USA Today: Hot off ‘The Notebook’ ; Young Rachel McAdams making an exclamation point

USA Today
Published: June 25, 2004

Let all those starlet wannabes heave their overflowing cleavage or flaunt their taut tummies to attract attention.

Rachel McAdams is able to flash a more demure if no less dazzling physical asset: a killer set of dimples.

She shyly accepts the compliment. “I’ll tell my parents,” replies the Canadian-born actress, 25, whose budding film career is about to burst into full bloom. “Although I don’t look much like either one of them. Maybe dimples skip a generation.”

They’re being put to good use here on the set of The Wedding Crashers as she beams at Owen Wilson, whose womanizing bachelor pursues her after barging in on her sister’s marriage ceremony in the comedy due next year. McAdams, who once was a competitive figure skater (“a fairly ruthless sport in terms of time and energy“), proves to be highly coordinated. In take after take, she manages to flirt with Wilson and catch a football at the same time without sacrificing a single nail or losing her brunette wig.

Wilson, for one, is impressed. “She’s one of the best girls I’ve ever worked with,” he says. “She can make anything sound believable. And she’s easy on the eyes, so that helps, too.”

The dimples barely registered, however, during this year’s hit Mean Girls. Her high school highness Regina is more prone to sneers than smiles as she stings lesser beings with her pseudo-sweet retorts.

But those cheeky indentations are front and center in The Notebook, a heartbreaking Hallmark card of a World War II-era romance that opens today. She lets loose with a lightning storm of emotions sparked by a young girl’s first love in the movie based on Nicholas Sparks’ best seller.

As spirited Southern belle Allie, whose high-society parents disapprove of her blue-collar beau (Ryan Gosling), McAdams will have you laughing at her antics. At one point, she smashes an ice cream cone into Gosling’s face and then proceeds to slurp up the damage. When she feverishly embraces him, it is no mere hug but a full body wrap, legs included.

But her reactions as she evolves from headstrong teen to confused bride-to-be also have the power to move you to Kleenex.

McAdams was determined to play Allie, describing her as “a wild child” who “gobbles up life and can’t get enough of it.”

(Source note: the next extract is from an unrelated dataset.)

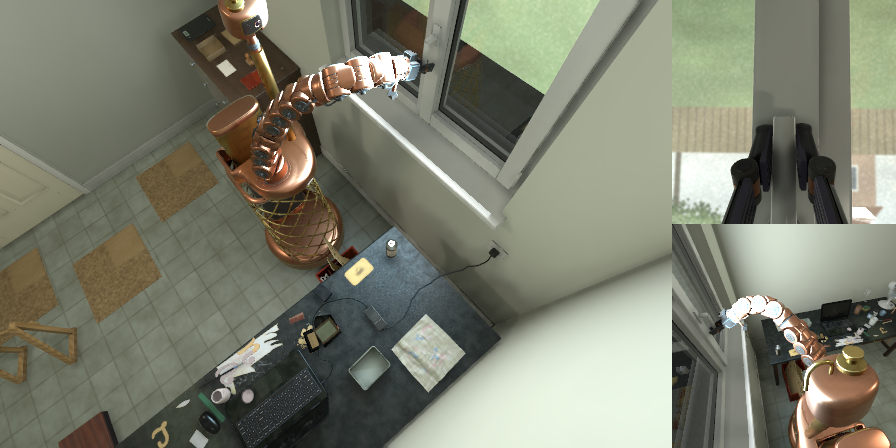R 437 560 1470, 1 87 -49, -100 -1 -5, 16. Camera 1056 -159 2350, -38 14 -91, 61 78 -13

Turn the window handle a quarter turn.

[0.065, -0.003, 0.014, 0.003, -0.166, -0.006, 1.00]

I thought it would be a dream to be able to do it,” she says. “I read the script and went into the audition just two days later. It was a good way to do it, because I was very full of the story.”

She did her homework before heading to Charleston, S.C., for the shoot. “There are volumes and volumes written about the Southern woman. She is quite a force to be reckoned with.”

Though McAdams is averse to divulging details about her personal life, the single actress understands what Allie is going through even if the events unfold at least a half-century ago.

I can relate to first love,” she says. “You never forget it. It changes who you are more often than not.”

Who she is at the moment is a rising star, one who even is in the running for the plum part of superhero Sue Storm (Invisible Girl) in Fantastic Four. David Dobkin, the director of The Wedding Crashers, considers himself lucky to have snagged McAdams for her first post- Notebook role.

I can’t tell you enough about how talented this girl is,” says the filmmaker, who looked at “every actress on the planet, even Oscar winners,” before choosing her.

So far, McAdams, who attended a summer theater camp in her teens and studied acting at Toronto’s York University, has done more comedy than drama, though that wasn’t her original plan. She was nominated for a supporting Genie (Canada’s version of the Oscar) for 2002’s Pretty Pie, a poignant study of female friendships. That same year, McAdams had the title role in her first Hollywood feature, The Hot Chick, a silly body-switch farce.

Once she is done filming The Wedding Crashers and stops living out of a suitcase, McAdams will have a chance to return home to Toronto. “I’d like to stay in Canada,” she says. “It helps to have the distance. It puts work in its place. It’s been great to develop friendships in Los Angeles and to have a community there. But Canada’s home.”

And The Notebook is likely to assure she has a second home — on screen.